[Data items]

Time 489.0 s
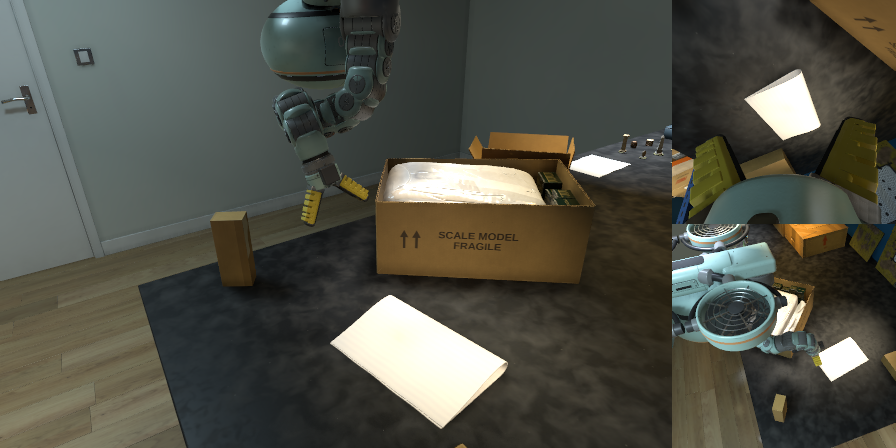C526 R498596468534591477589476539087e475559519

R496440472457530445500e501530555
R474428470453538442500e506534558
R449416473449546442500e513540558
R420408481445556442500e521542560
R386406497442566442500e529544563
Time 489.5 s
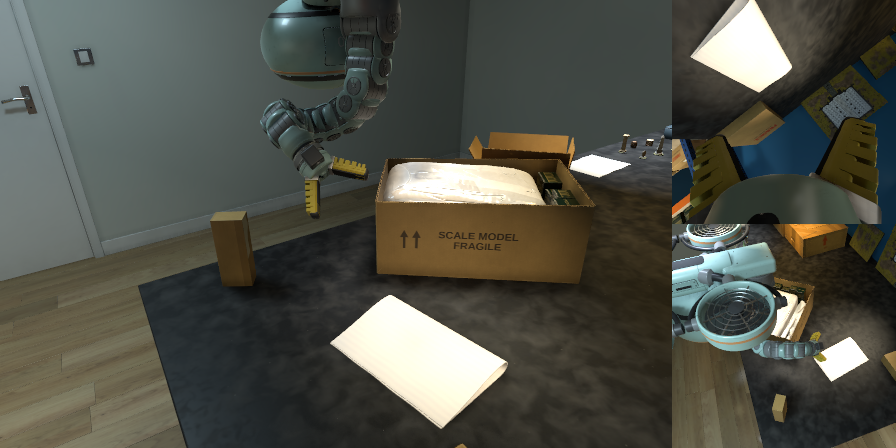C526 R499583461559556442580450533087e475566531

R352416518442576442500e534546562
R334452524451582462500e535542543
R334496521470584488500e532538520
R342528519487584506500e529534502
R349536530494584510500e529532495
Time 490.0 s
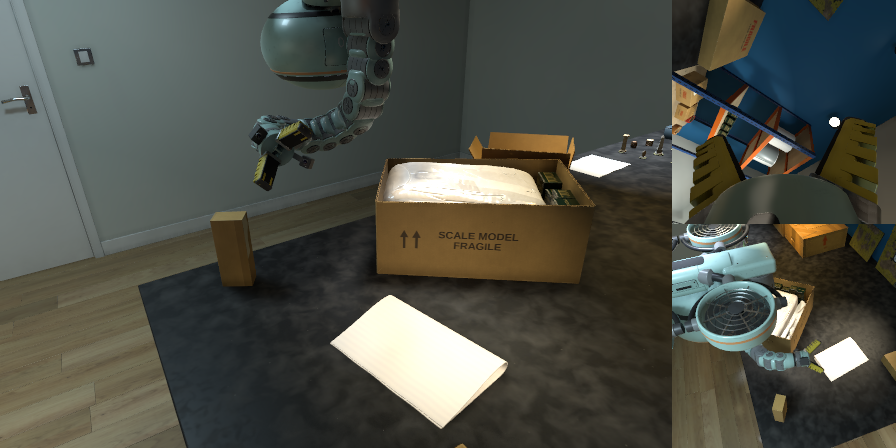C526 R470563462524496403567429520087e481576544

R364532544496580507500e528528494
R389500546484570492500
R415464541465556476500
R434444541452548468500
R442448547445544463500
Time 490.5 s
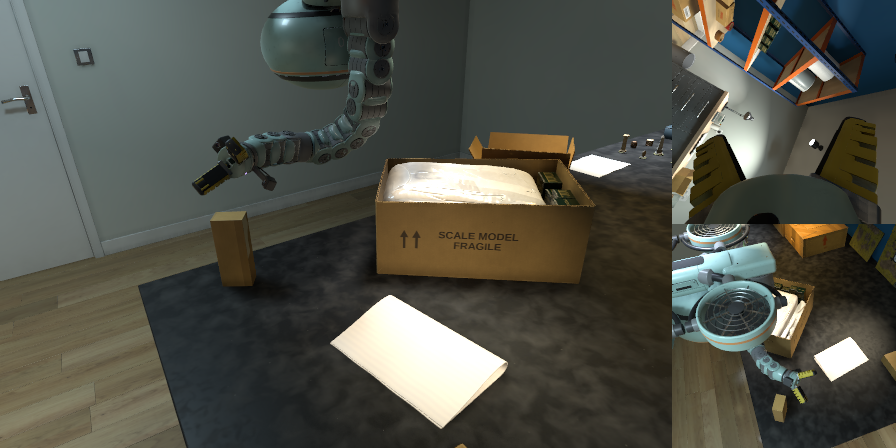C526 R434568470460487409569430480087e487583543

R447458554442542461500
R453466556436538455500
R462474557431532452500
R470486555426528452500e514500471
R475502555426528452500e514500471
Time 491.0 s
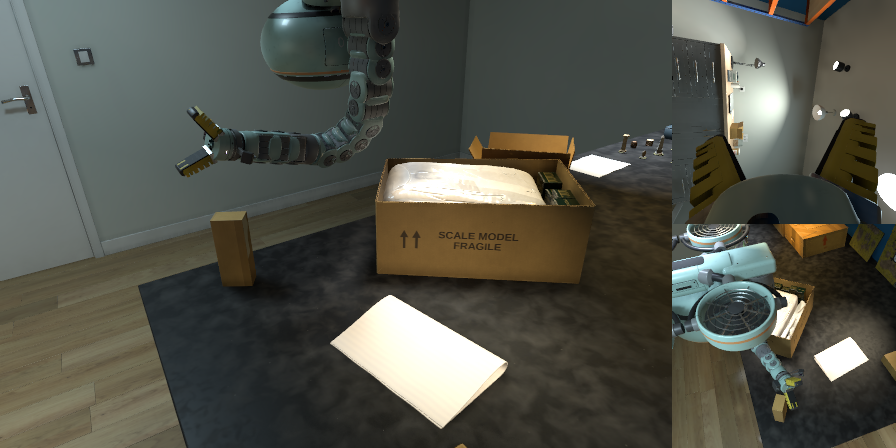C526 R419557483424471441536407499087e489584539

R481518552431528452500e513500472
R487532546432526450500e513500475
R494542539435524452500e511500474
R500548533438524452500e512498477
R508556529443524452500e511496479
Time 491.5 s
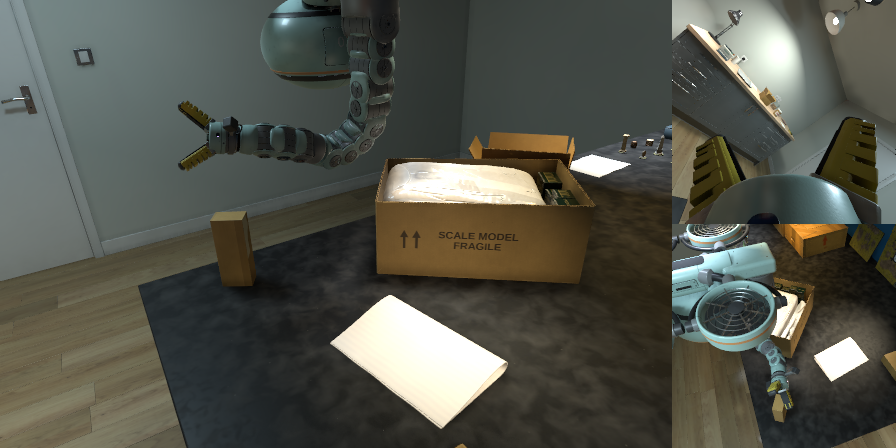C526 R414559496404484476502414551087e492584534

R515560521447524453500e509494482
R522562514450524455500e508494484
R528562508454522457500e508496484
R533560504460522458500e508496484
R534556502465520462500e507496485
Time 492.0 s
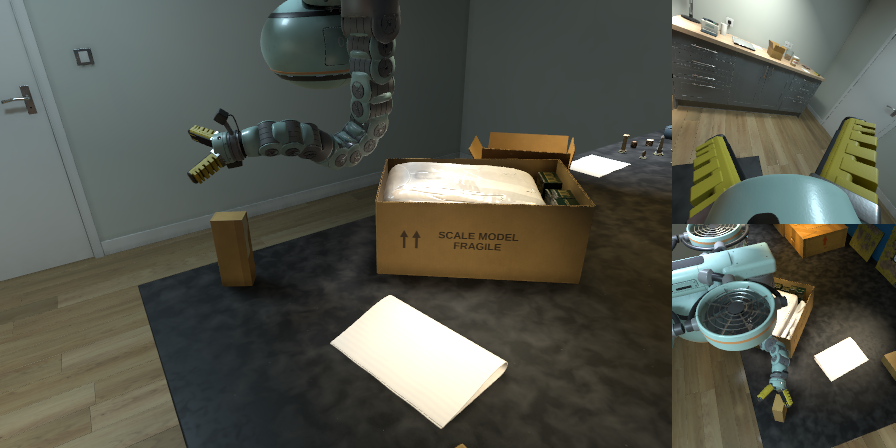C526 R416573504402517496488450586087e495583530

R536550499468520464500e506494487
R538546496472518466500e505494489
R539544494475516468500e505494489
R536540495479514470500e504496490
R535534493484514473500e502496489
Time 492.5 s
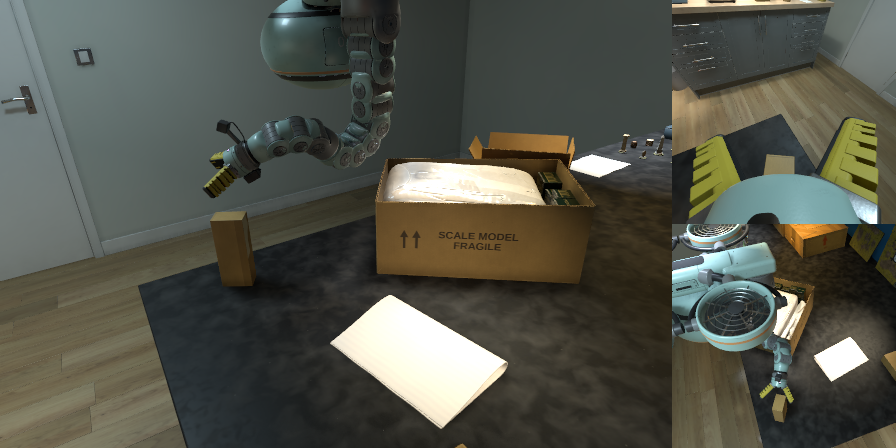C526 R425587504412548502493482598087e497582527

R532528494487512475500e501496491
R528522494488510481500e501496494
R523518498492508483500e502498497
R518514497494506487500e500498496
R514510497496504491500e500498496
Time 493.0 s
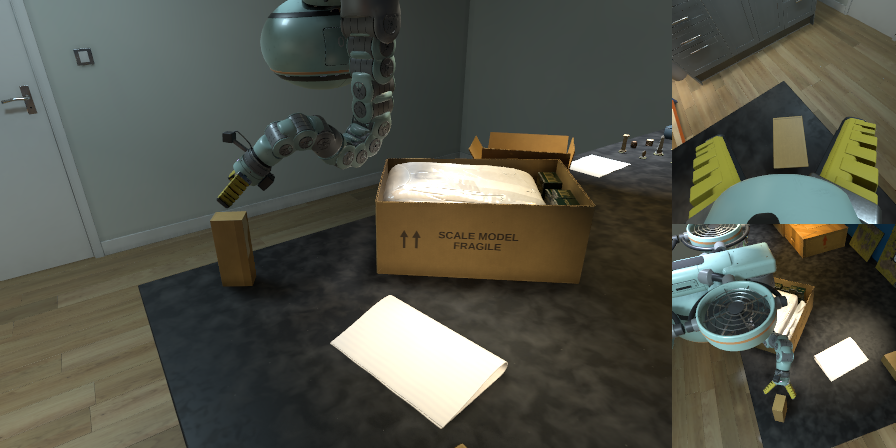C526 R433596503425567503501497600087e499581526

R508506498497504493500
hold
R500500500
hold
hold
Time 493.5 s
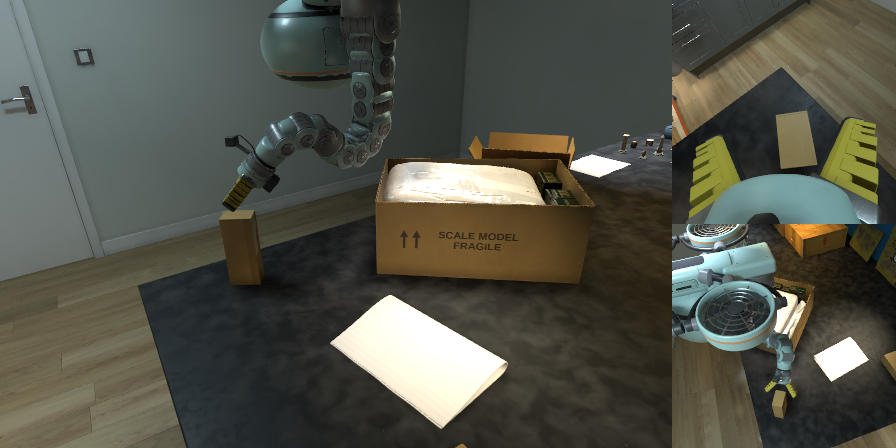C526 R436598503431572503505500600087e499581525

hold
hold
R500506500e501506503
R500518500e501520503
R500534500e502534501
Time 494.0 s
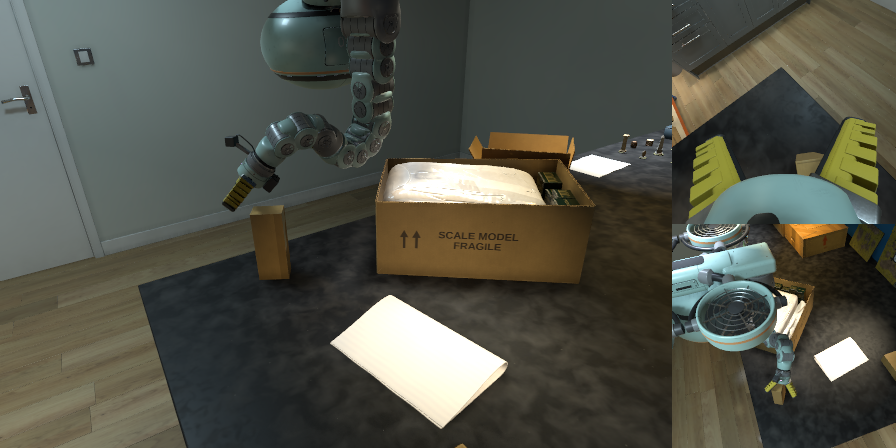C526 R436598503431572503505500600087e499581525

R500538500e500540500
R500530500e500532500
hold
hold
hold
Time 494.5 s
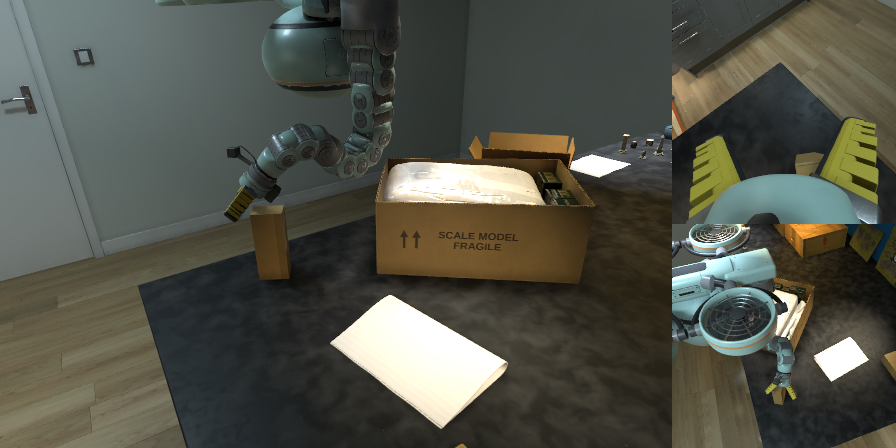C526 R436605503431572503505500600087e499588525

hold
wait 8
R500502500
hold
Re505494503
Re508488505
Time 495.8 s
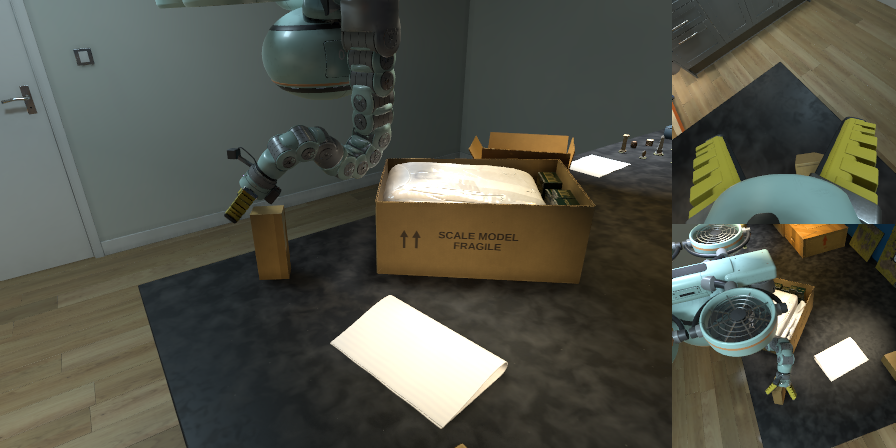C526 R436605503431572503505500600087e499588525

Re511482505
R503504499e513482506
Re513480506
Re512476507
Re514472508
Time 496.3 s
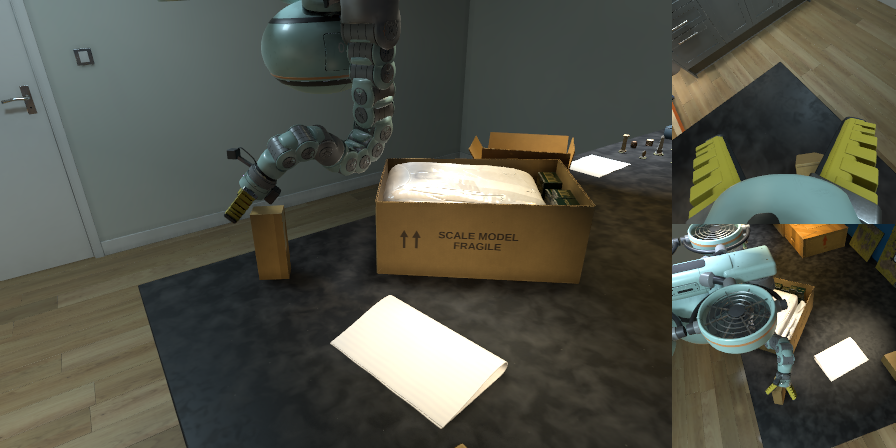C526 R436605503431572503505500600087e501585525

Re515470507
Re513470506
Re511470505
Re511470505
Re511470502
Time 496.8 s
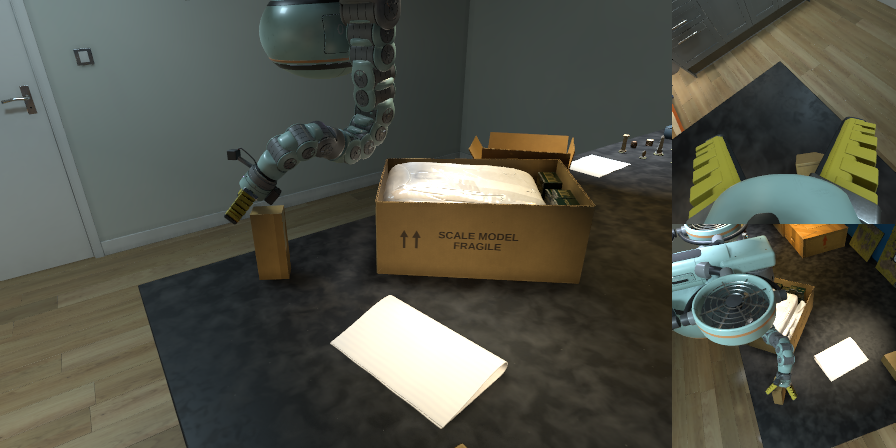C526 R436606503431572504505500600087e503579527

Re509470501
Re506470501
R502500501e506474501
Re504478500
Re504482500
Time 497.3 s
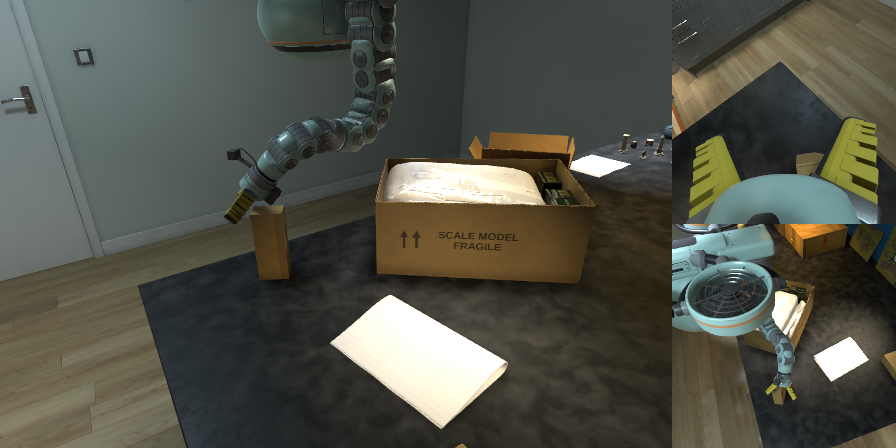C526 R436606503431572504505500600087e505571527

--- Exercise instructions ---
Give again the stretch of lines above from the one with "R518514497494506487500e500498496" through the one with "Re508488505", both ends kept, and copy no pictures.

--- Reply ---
R518514497494506487500e500498496
R514510497496504491500e500498496
Time 493.0 s
C526 R433596503425567503501497600087e499581526

R508506498497504493500
hold
R500500500
hold
hold
Time 493.5 s
C526 R436598503431572503505500600087e499581525

hold
hold
R500506500e501506503
R500518500e501520503
R500534500e502534501
Time 494.0 s
C526 R436598503431572503505500600087e499581525

R500538500e500540500
R500530500e500532500
hold
hold
hold
Time 494.5 s
C526 R436605503431572503505500600087e499588525

hold
wait 8
R500502500
hold
Re505494503
Re508488505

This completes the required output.